Obtaining and building Mes
First, we need to checkout and build Mes 0.27.1:
git clone -b v0.27.1 https://git.savannah.gnu.org/git/mes.git
cd mes
guix shell -D -f guix.scm
CC=i686-unknown-linux-gnu-gcc ./configure
make
exit
cd ..
The reason we do this is because we will need the headers and libraries from its C library. Germ might be able to build everything itself, but I haven’t tried that yet. For now, we will simply link with the Mes-built libraries.

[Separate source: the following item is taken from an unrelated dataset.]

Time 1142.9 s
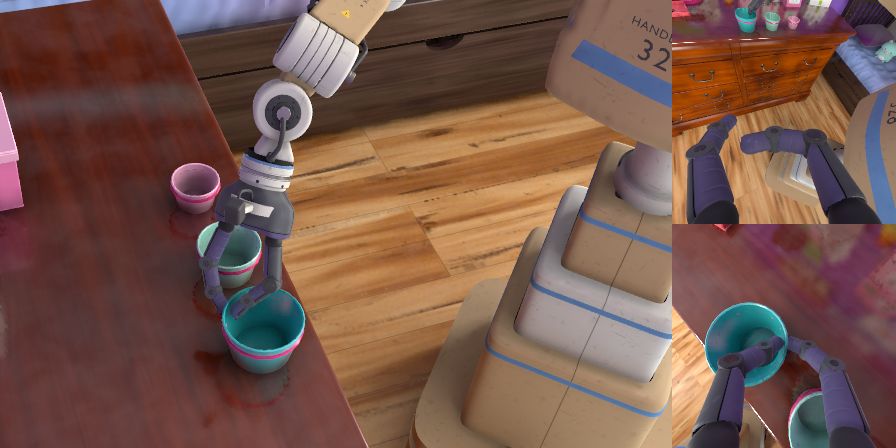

Getting the MesCC demo version of Germ
I’ve prepared a special branch for this demo called
demo-mescc (which will only be available temporarily –
sorry readers from the distant future). This provides the
NYACC and MesCC modules, as well as changes to them and Germ to
make things “just work”. Checkout this branch and build Germ:
git clone -b demo-mescc https://git.ngyro.com/germ/
cd germ
guix shell -m manifest.scm
autoreconf -vif
./configure
make
exit
Building a MesCC image
Germ supports serializing a program’s state to disk, and this is used as a way to “compile” programs. The demo branch includes a script you can use to make a MesCC executable:
./pre-inst-germ mescc-image.scm "$(pwd)"/germ-continue pre-inst-mescc
chmod +x pre-inst-mescc
Our test subject
We now need a C program to compile. We don’t dare challenge the status quo:
#include <stdio.h>
int
main ()
{
puts ("Hello world!");
return 0;
}
Save this as “hello.c”.
Invoking the compiler
MesCC relies on an assembler called “M1” and a linker called “hex2”. Get them using Guix:
guix shell -e '(@@ (gnu packages commencement) stage0-posix)'
Finally, we can run MesCC using Germ:
./pre-inst-mescc --arch=x86 -I ../mes/include \
-L ../mes/lib -L ../mes/mescc-lib -o hello hello.c
Et voilà:
./hello
Hello world!
What’s new
There are 34 new commits and a fair bit of cleaning up the branch history since getting NYACC working. Let’s look at some highlights.
Clean up
All the shortcuts from the last round of hacking are gone. Each change at the kernel level has been copied to the Scheme version as well as the C version. I’ve been using the C version of the kernel to test the portability of the growing base of Scheme modules shipped with Germ. I can build a working x86_64 version of the kernel, and use that to make sure all the system calls made from Scheme code use the correct IDs and word size depending on the architecture. This reassures me that an ARM or RISC-V port would be possible and would not be full of unpleasant surprises.
On top of that, I’m rather confident now with the kernel changes and the module system, so I’ve merged the WIP branches into the main branch.
Image loading
My original architecture for image loading was to use the same kernel
utility, and have it run specialized boot code to load an image. Now,
there’s a specialized utility that loads an image directly. This means
there are two utilities for each implementation of Germ: one called
“start” and the other called “continue”. The “start” utility reads
source code from scratch, while the “continue” utility loads a pre-built
image. This means that loading an image takes only a few milliseconds.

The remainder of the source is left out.